At this point you can put a breakpoint()
in the actual requests.get
code in your venv, but there is a better way: mock_get.assert_called_once()
:
with pytest.raises(CurrencyConversionError):
convert_currency(
amount=Decimal("1.00"),
from_currency="CAD",
to_currency="CTM", # Canadian Tire Money, not a real currency
)
mock_get.assert_called_once()
If the mock was never called, this assertion fails and tells you directly: your patch didn't intercept the request. If the mock was called, the assertion passes and you know for sure that the test is relying on the mock, not the real API.
Running the test with this assertion in place settled it. Once the patch targeted the right name (the fix in the next section), the mock intercepted the call and pytest.raises
failed with DID NOT RAISE
. That flip is the proof: a real call for "CTM" would have raised, so a non-raising run means the mock was in control. The earlier green had been the real API answering, never the mock. With the success response still in place, nothing raised. Fixing the response to signal an error made the test pass for the right reason, and assert_called_once()
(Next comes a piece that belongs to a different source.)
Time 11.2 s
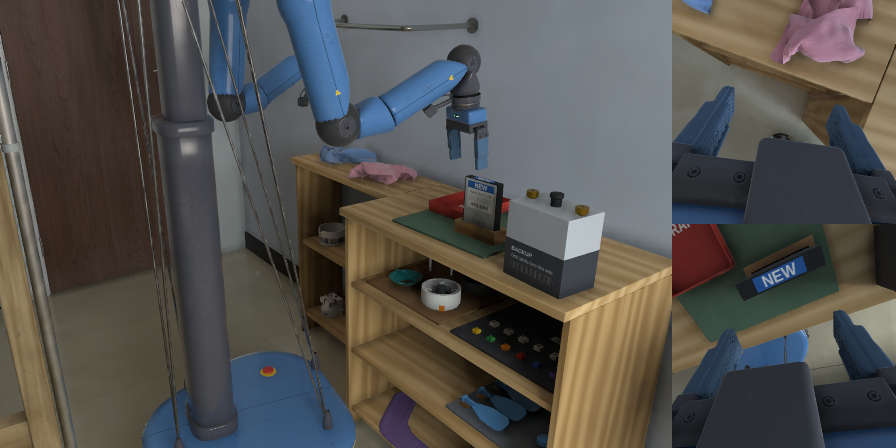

then confirmed the call went through the mock and not the network:
mock_get.return_value.json.return_value = {
"result": "error",
"error-type": "unknown-code",
}
Patch where the name is used, not where it's defined #
The currency module does import requests
then calls requests.get(...)
, so patching expenses_ai_agent.utils.currency.requests.get
targets the call site. With this import requests
style, patching requests.get
happens to work too, since both names point at the same module object. The rule bites when a module does from requests import get
: now get
is a local name in the currency module, and you must patch expenses_ai_agent.utils.currency.get
, not requests.get
. Patching the wrong location is a common mistake that leads to the mock not intercepting and the real API being called.
The cleaned-up test with pytest-mock #
Once the mock response was correct and interception was verified, the test got two more improvements. First, the intermediate mock_response
variable is unnecessary: chain directly off mock_get.return_value
, as in the snippet above. Second, pytest-mock
(added with uv add --dev pytest-mock
) replaces the nested with patch(...)
context managers with a mocker
fixture. The result is flatter and easier to scan. Annotated:
def test_bad_currency_conversion_raises(self, mocker):
"""Converting to a non-existing currency should raise an exception."""
mock_get = mocker.patch("expenses_ai_agent.utils.currency.requests.get")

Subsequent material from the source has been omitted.